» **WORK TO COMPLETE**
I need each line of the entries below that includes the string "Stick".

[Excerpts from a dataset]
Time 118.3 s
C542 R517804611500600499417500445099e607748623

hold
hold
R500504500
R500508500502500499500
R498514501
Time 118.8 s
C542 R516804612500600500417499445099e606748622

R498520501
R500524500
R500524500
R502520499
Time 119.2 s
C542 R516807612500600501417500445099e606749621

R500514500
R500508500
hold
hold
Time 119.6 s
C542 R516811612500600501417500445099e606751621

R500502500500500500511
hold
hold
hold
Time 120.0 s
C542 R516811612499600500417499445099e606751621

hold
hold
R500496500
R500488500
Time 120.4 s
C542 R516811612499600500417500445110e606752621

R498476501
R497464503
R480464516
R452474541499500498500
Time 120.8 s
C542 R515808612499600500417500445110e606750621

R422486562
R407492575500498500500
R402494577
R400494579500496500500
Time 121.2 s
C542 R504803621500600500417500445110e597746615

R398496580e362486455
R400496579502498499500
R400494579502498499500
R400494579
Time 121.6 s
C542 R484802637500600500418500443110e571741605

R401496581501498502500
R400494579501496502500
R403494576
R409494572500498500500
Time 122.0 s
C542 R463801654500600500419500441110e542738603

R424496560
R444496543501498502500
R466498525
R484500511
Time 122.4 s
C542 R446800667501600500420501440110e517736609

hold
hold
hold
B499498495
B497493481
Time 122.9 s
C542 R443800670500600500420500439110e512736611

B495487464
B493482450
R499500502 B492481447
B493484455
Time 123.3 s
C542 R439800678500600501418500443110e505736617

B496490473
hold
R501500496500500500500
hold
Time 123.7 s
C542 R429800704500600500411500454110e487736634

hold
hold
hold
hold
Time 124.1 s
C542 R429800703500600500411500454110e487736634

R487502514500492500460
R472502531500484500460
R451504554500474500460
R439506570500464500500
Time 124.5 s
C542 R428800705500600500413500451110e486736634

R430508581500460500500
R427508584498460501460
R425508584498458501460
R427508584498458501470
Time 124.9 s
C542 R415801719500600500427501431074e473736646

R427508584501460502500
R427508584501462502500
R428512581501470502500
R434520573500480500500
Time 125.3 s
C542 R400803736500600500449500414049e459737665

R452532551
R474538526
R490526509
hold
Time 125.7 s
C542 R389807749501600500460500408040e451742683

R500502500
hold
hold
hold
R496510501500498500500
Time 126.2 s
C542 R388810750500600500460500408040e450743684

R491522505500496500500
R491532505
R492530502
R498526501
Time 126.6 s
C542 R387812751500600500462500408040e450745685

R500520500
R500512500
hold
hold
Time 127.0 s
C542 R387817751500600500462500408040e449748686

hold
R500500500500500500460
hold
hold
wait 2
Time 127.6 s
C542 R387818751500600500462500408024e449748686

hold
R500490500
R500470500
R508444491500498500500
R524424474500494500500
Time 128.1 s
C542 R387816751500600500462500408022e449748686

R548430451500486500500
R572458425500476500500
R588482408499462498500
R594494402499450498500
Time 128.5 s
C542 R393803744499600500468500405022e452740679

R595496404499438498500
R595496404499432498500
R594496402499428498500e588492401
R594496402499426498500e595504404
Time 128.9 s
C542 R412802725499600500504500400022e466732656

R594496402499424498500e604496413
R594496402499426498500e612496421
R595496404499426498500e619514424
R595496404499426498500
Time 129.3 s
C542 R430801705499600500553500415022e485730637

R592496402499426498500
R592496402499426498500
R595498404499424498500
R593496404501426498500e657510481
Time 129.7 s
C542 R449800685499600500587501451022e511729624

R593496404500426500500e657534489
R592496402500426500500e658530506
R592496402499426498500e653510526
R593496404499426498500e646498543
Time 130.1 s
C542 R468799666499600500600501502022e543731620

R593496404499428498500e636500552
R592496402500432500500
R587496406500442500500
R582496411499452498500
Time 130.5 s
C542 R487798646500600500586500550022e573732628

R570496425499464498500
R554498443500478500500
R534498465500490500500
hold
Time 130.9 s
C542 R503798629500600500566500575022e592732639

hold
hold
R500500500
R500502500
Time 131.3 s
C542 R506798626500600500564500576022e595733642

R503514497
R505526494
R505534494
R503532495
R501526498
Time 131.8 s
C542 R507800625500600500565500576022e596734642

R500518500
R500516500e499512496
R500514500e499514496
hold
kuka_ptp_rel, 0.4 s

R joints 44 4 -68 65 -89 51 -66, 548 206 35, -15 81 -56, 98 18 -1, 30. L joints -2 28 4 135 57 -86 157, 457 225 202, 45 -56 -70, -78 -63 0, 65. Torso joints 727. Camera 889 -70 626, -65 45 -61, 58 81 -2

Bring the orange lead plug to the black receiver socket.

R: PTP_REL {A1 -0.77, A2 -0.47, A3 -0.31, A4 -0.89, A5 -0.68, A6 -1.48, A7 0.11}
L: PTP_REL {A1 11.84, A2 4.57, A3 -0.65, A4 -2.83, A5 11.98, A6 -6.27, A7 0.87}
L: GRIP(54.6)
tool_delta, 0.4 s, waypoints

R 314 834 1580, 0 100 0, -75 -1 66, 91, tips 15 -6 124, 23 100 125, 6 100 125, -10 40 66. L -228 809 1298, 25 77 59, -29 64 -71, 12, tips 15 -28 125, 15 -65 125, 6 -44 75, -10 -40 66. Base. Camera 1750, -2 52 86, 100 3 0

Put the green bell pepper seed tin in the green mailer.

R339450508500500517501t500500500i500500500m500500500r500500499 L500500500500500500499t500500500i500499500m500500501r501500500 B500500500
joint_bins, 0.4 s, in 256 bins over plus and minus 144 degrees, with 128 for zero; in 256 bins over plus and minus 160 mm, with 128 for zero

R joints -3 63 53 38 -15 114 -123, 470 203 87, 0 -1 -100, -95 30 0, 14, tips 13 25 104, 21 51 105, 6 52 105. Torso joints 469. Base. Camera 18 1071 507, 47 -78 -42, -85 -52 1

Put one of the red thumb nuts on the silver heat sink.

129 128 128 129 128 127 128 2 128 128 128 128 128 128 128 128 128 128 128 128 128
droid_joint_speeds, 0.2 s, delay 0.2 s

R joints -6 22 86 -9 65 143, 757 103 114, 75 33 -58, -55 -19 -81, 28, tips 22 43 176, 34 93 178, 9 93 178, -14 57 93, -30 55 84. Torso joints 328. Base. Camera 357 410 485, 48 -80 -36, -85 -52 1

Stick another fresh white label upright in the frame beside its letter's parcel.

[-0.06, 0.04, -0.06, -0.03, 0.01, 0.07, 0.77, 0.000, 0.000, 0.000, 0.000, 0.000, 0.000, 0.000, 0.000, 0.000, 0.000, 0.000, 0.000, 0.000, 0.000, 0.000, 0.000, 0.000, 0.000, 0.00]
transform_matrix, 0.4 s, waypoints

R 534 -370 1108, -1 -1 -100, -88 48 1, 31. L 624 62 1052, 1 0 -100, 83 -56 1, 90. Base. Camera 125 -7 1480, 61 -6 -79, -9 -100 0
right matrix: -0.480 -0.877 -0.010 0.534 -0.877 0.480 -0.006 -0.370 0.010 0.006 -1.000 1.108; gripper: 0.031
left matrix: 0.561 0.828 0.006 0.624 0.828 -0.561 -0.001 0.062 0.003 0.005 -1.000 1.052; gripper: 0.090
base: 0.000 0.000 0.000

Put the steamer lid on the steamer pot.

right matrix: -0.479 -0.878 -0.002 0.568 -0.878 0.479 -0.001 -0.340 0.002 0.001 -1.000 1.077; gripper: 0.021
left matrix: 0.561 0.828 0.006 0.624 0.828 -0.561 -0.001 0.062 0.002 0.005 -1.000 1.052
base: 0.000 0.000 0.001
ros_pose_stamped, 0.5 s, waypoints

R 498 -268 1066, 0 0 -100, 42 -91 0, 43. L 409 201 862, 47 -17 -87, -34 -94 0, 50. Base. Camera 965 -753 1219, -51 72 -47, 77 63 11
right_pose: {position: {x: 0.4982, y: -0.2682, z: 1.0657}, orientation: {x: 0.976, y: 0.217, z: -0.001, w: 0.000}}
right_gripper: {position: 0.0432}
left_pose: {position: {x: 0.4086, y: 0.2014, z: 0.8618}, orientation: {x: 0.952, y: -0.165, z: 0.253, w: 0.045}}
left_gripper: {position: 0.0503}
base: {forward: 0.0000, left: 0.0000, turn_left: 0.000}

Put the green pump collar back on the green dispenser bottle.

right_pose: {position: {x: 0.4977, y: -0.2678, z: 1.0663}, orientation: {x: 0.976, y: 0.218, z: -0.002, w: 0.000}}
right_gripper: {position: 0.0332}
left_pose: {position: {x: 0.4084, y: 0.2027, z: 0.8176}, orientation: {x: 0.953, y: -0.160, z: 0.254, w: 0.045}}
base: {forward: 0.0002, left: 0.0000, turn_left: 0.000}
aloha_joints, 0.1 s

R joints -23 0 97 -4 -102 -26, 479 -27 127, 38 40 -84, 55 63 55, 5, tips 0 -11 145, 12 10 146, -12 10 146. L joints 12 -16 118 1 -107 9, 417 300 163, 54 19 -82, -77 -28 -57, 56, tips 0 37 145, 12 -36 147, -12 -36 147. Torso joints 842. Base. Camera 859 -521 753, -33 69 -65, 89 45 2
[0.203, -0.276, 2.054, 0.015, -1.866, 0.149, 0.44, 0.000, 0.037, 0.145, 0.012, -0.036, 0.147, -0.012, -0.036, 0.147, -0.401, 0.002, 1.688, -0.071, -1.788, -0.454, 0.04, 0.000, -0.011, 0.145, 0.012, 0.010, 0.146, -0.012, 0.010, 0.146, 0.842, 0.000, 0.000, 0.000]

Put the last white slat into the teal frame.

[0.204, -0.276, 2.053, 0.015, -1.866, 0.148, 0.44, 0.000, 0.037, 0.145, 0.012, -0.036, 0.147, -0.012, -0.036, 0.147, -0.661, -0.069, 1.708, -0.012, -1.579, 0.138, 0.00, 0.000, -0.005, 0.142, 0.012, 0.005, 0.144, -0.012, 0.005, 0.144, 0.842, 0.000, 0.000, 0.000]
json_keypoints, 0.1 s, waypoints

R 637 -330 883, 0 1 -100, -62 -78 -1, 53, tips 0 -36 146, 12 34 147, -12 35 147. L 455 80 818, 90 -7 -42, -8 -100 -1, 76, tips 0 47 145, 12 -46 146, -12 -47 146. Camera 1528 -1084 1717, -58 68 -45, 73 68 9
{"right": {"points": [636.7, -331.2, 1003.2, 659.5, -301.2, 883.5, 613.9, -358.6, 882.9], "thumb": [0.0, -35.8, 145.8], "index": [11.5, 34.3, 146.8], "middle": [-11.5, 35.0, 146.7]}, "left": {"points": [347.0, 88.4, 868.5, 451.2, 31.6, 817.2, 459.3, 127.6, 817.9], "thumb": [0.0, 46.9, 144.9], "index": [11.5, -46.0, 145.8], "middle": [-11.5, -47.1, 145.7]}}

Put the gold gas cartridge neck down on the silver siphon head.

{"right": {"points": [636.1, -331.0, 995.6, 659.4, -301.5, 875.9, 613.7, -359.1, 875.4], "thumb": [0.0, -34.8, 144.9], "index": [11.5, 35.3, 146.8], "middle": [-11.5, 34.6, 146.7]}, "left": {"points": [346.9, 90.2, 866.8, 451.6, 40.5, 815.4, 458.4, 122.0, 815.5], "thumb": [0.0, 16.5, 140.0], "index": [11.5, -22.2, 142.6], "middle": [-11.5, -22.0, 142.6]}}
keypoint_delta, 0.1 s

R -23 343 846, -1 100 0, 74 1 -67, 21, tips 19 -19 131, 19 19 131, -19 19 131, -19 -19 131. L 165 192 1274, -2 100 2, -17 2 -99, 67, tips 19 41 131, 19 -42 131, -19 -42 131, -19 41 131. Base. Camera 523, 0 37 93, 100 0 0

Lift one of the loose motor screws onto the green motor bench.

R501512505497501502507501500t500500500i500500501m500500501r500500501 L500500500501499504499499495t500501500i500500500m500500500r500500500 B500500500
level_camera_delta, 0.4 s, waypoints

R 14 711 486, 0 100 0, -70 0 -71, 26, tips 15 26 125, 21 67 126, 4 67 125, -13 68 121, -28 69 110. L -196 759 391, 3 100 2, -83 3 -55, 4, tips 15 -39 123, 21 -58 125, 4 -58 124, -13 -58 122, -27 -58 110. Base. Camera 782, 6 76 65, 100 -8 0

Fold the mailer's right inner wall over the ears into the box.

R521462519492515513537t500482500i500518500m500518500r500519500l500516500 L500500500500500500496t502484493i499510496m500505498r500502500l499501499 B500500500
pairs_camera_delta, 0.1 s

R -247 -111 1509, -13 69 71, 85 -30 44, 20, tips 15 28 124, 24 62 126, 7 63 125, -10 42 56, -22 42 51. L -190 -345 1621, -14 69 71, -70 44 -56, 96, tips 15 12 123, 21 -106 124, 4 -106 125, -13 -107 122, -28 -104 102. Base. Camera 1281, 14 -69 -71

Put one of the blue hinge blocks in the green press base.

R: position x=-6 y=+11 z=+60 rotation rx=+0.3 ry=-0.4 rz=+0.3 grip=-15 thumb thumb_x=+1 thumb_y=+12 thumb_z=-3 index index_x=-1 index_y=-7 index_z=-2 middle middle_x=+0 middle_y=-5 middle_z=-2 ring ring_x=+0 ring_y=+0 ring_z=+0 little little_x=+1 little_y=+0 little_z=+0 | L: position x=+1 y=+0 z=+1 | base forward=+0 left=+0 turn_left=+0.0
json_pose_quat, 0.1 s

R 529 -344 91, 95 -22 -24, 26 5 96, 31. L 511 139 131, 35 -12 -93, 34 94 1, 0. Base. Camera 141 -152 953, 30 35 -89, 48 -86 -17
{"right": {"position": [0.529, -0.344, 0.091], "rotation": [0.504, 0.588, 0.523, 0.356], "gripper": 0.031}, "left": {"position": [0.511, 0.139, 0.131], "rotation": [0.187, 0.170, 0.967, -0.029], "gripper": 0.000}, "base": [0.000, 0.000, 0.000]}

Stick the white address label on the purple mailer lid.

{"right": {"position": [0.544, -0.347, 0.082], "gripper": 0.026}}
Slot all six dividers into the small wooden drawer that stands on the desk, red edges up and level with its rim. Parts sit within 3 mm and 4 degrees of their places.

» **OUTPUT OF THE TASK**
Stick another fresh white label upright in the frame beside its letter's parcel.
Stick the white address label on the purple mailer lid.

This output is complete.